The correction is not to be hostile to AI. It is to be precise about when AI is the right tool, and to have the organizational vocabulary to defend automation as a legitimate, valuable choice when it is the right one.

Named Framework: The RUDE Decision Protocol

To make this operational, here is the full protocol in five steps:

Step 1 — Problem definition. Write one sentence describing exactly what the system needs to do: what input it receives, what decision or transformation it performs, and what output it produces.

Step 2 — RUDE filter. Apply all four questions. Score each: Yes / No / Partial.

Step 3 — Automation candidate assessment. If three or four RUDE questions score Yes, document this as an automation candidate. List the specific automation approach (webhook, scheduled script, workflow engine, template engine, ETL pipeline) that would address it.

Step 4 — AI justification requirement. If the team still wants to use AI despite the automation candidate assessment, require a written justification that addresses: what specific AI capability is needed that automation cannot provide, what the acceptable error rate is, what the human oversight mechanism is, and what the monitoring plan is.

Step 5 — Cost comparison. Before any AI deployment, produce a cost estimate for both the AI approach and the automation approach. The automation approach cost is often dramatically lower. The comparison should be visible to the decision-maker, not just the engineering team.

This protocol does not prevent AI adoption. It ensures that when AI is adopted, the decision was made deliberately, with awareness of the alternatives, and with a documented rationale that can be evaluated after the system has been operating for a few months.

Building the Automation Foundation First

There is a sequencing argument embedded in all of this that is worth making explicit. Organizations that have strong automation foundations — well-integrated systems, reliable data pipelines, structured workflows with clear triggers and actions — are better positioned to use AI effectively than organizations that have not built that foundation.

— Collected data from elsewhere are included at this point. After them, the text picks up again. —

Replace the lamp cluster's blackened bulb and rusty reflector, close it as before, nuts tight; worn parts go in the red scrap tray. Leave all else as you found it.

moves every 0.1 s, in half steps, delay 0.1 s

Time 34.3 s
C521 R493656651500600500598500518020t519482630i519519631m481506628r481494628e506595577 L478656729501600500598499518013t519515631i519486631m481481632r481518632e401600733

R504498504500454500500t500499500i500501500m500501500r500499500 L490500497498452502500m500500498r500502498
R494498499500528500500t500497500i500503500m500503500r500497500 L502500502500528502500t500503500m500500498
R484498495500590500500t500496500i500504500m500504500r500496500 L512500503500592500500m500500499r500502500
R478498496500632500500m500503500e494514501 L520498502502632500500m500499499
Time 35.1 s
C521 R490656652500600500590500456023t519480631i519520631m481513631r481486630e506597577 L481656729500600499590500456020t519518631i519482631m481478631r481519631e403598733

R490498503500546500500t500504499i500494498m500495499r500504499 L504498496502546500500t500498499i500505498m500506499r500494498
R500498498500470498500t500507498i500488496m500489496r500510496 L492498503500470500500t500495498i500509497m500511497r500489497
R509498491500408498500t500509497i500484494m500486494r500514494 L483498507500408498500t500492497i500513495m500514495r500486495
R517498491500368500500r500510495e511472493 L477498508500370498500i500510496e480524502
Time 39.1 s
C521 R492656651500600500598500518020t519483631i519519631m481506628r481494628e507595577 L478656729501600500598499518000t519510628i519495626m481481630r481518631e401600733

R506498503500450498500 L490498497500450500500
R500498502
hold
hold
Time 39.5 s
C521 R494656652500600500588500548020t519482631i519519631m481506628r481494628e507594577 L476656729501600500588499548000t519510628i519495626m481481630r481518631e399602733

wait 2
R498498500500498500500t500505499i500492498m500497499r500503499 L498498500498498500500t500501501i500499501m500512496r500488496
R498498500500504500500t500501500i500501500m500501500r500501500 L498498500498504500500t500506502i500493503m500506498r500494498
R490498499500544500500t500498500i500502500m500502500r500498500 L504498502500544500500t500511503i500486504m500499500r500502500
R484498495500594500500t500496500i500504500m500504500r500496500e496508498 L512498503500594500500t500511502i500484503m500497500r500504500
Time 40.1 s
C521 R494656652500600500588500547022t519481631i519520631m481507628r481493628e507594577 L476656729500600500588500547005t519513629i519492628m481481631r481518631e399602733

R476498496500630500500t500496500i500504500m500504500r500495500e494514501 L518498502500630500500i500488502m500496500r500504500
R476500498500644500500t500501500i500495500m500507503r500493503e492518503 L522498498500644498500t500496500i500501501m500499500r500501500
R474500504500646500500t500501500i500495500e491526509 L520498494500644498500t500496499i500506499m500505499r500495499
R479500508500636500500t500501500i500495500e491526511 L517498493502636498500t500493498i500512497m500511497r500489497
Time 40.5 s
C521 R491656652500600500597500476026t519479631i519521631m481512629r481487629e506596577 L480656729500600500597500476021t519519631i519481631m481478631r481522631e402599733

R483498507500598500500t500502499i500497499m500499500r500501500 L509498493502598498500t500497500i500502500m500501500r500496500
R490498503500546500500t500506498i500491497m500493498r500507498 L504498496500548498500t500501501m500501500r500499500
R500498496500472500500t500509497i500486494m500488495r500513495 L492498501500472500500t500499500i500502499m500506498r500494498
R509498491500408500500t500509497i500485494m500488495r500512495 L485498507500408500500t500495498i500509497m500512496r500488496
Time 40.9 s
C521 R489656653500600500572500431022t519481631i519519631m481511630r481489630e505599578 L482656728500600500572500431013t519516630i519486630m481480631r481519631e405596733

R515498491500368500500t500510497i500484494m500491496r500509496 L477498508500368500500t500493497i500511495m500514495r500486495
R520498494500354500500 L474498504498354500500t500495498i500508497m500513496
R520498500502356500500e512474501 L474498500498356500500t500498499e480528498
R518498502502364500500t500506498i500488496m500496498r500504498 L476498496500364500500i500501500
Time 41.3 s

This is because AI is most useful as a layer on top of structured systems, not as a replacement for them. An AI system that classifies customer emails is more effective when those emails are already being captured reliably, routed to a queue, and processed in a consistent format. An AI system that generates reports is more effective when the underlying data it is summarizing is clean, structured, and current.

Organizations that skip the automation foundation and go straight to AI often end up with AI systems that spend significant computation on problems that could have been solved with data governance: inconsistent formats, missing fields, unclear routing logic, unreliable triggers. The AI becomes a patch for a structural problem rather than a genuine capability layer.

Build the automation foundation first. It makes everything that comes after it — including AI — more reliable, more maintainable, and more valuable.